Jerusalem – A Palestinian rocket exploded Monday next to a day-care center crowded with toddlers in southern Israel, sparking anger and panic in the frequently targeted town of Sderot and bringing warnings of retribution from Israeli leaders.
No one was hurt, but the blast and the panic underlined Israel’s ineffectiveness in the face of the primitive rockets, which fall daily despite frequent Israeli airstrikes and occasional ground offensives.
Terrified mothers rushed to comfort their screaming babies, schoolchildren ran for cover, and angry parents said they wouldn’t send their children back to school until they get classrooms outside town.
Prime Minister Ehud Olmert pledged to provide “better security for the residents,” indicating he would step up the Israeli offensive against Palestinian militants.

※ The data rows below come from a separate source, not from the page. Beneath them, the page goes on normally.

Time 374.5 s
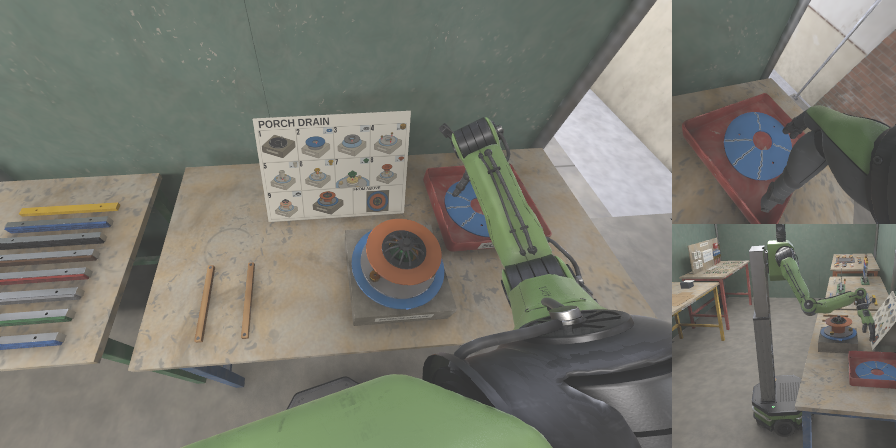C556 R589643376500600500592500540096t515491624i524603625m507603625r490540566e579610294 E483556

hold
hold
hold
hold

Islamic Jihad claimed responsibility for launching seven rockets at Sderot. Hamas, the larger Islamic group that rules Gaza, was bracing for retaliation.
“We are taking this new threat by Olmert seriously,” Hamas spokesman Taher Nunu said. “We are warning of coming massacres against the people in Gaza.”
Hamas overran Gaza in June, vanquishing forces loyal to moderate President Mahmoud Abbas’ Fatah. Hamas has sent dozens of suicide bombers into the Jewish state and has made no effort to stop the rocket barrages, instead joining in with its own rocket squads.
Sderot, a working-class town of 22,000, has been battered by thousands of the crude projectiles launched in recent years from the Gaza Strip, just a mile away.